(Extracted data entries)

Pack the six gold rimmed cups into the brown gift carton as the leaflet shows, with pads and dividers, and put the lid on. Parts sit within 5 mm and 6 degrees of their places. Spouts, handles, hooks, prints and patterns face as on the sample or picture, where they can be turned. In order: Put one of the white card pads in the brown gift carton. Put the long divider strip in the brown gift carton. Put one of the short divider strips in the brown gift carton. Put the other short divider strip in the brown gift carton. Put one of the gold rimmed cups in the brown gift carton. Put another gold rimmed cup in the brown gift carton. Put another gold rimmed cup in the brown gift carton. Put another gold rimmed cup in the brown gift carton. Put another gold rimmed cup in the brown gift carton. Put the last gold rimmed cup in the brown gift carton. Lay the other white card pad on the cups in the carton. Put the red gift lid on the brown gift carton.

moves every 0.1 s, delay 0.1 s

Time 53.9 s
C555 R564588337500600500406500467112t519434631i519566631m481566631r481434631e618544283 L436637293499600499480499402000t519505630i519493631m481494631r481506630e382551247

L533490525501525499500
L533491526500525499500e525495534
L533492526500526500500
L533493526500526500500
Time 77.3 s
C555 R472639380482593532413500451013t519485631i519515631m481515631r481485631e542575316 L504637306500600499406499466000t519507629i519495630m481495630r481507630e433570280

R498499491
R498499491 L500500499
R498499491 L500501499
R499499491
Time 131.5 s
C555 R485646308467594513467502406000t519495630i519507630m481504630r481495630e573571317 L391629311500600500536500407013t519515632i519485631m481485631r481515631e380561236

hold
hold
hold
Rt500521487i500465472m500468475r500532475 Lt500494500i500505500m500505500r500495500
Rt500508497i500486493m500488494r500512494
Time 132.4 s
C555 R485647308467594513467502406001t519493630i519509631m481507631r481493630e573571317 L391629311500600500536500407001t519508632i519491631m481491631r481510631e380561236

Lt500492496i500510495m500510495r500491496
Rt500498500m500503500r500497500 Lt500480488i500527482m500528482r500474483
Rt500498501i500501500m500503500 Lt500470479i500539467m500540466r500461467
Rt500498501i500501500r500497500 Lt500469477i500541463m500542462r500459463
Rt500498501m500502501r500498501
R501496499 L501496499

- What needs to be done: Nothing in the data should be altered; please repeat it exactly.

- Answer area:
Pack the six gold rimmed cups into the brown gift carton as the leaflet shows, with pads and dividers, and put the lid on. Parts sit within 5 mm and 6 degrees of their places. Spouts, handles, hooks, prints and patterns face as on the sample or picture, where they can be turned. In order: Put one of the white card pads in the brown gift carton. Put the long divider strip in the brown gift carton. Put one of the short divider strips in the brown gift carton. Put the other short divider strip in the brown gift carton. Put one of the gold rimmed cups in the brown gift carton. Put another gold rimmed cup in the brown gift carton. Put another gold rimmed cup in the brown gift carton. Put another gold rimmed cup in the brown gift carton. Put another gold rimmed cup in the brown gift carton. Put the last gold rimmed cup in the brown gift carton. Lay the other white card pad on the cups in the carton. Put the red gift lid on the brown gift carton.

moves every 0.1 s, delay 0.1 s

Time 53.9 s
C555 R564588337500600500406500467112t519434631i519566631m481566631r481434631e618544283 L436637293499600499480499402000t519505630i519493631m481494631r481506630e382551247

L533490525501525499500
L533491526500525499500e525495534
L533492526500526500500
L533493526500526500500
Time 77.3 s
C555 R472639380482593532413500451013t519485631i519515631m481515631r481485631e542575316 L504637306500600499406499466000t519507629i519495630m481495630r481507630e433570280

R498499491
R498499491 L500500499
R498499491 L500501499
R499499491
Time 131.5 s
C555 R485646308467594513467502406000t519495630i519507630m481504630r481495630e573571317 L391629311500600500536500407013t519515632i519485631m481485631r481515631e380561236

hold
hold
hold
Rt500521487i500465472m500468475r500532475 Lt500494500i500505500m500505500r500495500
Rt500508497i500486493m500488494r500512494
Time 132.4 s
C555 R485647308467594513467502406001t519493630i519509631m481507631r481493630e573571317 L391629311500600500536500407001t519508632i519491631m481491631r481510631e380561236

Lt500492496i500510495m500510495r500491496
Rt500498500m500503500r500497500 Lt500480488i500527482m500528482r500474483
Rt500498501i500501500m500503500 Lt500470479i500539467m500540466r500461467
Rt500498501i500501500r500497500 Lt500469477i500541463m500542462r500459463
Rt500498501m500502501r500498501
R501496499 L501496499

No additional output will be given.